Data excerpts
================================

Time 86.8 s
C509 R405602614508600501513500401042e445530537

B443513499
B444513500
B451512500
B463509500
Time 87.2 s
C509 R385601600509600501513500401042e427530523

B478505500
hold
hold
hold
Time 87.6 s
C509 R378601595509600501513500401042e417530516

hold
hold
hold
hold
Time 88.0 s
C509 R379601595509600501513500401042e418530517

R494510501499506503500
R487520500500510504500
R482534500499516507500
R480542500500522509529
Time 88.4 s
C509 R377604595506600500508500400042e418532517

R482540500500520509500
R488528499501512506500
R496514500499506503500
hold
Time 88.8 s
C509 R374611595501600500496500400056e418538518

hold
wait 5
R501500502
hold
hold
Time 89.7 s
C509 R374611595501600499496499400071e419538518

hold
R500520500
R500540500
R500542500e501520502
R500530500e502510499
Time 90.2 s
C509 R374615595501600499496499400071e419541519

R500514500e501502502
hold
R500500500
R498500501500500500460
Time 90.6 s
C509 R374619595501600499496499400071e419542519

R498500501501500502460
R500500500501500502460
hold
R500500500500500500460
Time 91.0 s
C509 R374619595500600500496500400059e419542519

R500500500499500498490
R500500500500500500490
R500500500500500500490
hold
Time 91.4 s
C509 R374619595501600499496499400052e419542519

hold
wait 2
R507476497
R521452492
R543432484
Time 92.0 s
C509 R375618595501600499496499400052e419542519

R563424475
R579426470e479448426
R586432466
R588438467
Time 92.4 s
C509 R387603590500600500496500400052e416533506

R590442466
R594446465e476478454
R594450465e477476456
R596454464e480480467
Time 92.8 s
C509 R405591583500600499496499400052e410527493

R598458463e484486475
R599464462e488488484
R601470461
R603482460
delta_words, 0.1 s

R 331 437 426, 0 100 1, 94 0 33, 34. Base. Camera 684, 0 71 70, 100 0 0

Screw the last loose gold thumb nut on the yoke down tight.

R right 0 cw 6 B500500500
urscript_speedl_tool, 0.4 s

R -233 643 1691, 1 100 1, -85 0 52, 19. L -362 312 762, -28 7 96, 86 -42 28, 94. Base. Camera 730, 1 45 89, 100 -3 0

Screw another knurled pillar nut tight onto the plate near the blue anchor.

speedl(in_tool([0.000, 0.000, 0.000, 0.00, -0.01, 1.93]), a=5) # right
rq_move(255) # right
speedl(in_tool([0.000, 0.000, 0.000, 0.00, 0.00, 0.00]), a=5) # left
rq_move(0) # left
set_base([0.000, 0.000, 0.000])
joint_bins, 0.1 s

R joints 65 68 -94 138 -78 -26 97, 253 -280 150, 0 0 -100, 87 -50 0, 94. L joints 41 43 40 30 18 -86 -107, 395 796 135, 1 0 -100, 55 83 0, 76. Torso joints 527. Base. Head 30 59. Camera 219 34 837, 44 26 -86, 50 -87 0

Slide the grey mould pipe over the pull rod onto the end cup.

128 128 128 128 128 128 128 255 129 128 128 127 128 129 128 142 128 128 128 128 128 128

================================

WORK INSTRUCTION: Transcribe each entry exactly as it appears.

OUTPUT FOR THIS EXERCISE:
Time 86.8 s
C509 R405602614508600501513500401042e445530537

B443513499
B444513500
B451512500
B463509500
Time 87.2 s
C509 R385601600509600501513500401042e427530523

B478505500
hold
hold
hold
Time 87.6 s
C509 R378601595509600501513500401042e417530516

hold
hold
hold
hold
Time 88.0 s
C509 R379601595509600501513500401042e418530517

R494510501499506503500
R487520500500510504500
R482534500499516507500
R480542500500522509529
Time 88.4 s
C509 R377604595506600500508500400042e418532517

R482540500500520509500
R488528499501512506500
R496514500499506503500
hold
Time 88.8 s
C509 R374611595501600500496500400056e418538518

hold
wait 5
R501500502
hold
hold
Time 89.7 s
C509 R374611595501600499496499400071e419538518

hold
R500520500
R500540500
R500542500e501520502
R500530500e502510499
Time 90.2 s
C509 R374615595501600499496499400071e419541519

R500514500e501502502
hold
R500500500
R498500501500500500460
Time 90.6 s
C509 R374619595501600499496499400071e419542519

R498500501501500502460
R500500500501500502460
hold
R500500500500500500460
Time 91.0 s
C509 R374619595500600500496500400059e419542519

R500500500499500498490
R500500500500500500490
R500500500500500500490
hold
Time 91.4 s
C509 R374619595501600499496499400052e419542519

hold
wait 2
R507476497
R521452492
R543432484
Time 92.0 s
C509 R375618595501600499496499400052e419542519

R563424475
R579426470e479448426
R586432466
R588438467
Time 92.4 s
C509 R387603590500600500496500400052e416533506

R590442466
R594446465e476478454
R594450465e477476456
R596454464e480480467
Time 92.8 s
C509 R405591583500600499496499400052e410527493

R598458463e484486475
R599464462e488488484
R601470461
R603482460
delta_words, 0.1 s

R 331 437 426, 0 100 1, 94 0 33, 34. Base. Camera 684, 0 71 70, 100 0 0

Screw the last loose gold thumb nut on the yoke down tight.

R right 0 cw 6 B500500500
urscript_speedl_tool, 0.4 s

R -233 643 1691, 1 100 1, -85 0 52, 19. L -362 312 762, -28 7 96, 86 -42 28, 94. Base. Camera 730, 1 45 89, 100 -3 0

Screw another knurled pillar nut tight onto the plate near the blue anchor.

speedl(in_tool([0.000, 0.000, 0.000, 0.00, -0.01, 1.93]), a=5) # right
rq_move(255) # right
speedl(in_tool([0.000, 0.000, 0.000, 0.00, 0.00, 0.00]), a=5) # left
rq_move(0) # left
set_base([0.000, 0.000, 0.000])
joint_bins, 0.1 s

R joints 65 68 -94 138 -78 -26 97, 253 -280 150, 0 0 -100, 87 -50 0, 94. L joints 41 43 40 30 18 -86 -107, 395 796 135, 1 0 -100, 55 83 0, 76. Torso joints 527. Base. Head 30 59. Camera 219 34 837, 44 26 -86, 50 -87 0

Slide the grey mould pipe over the pull rod onto the end cup.

128 128 128 128 128 128 128 255 129 128 128 127 128 129 128 142 128 128 128 128 128 128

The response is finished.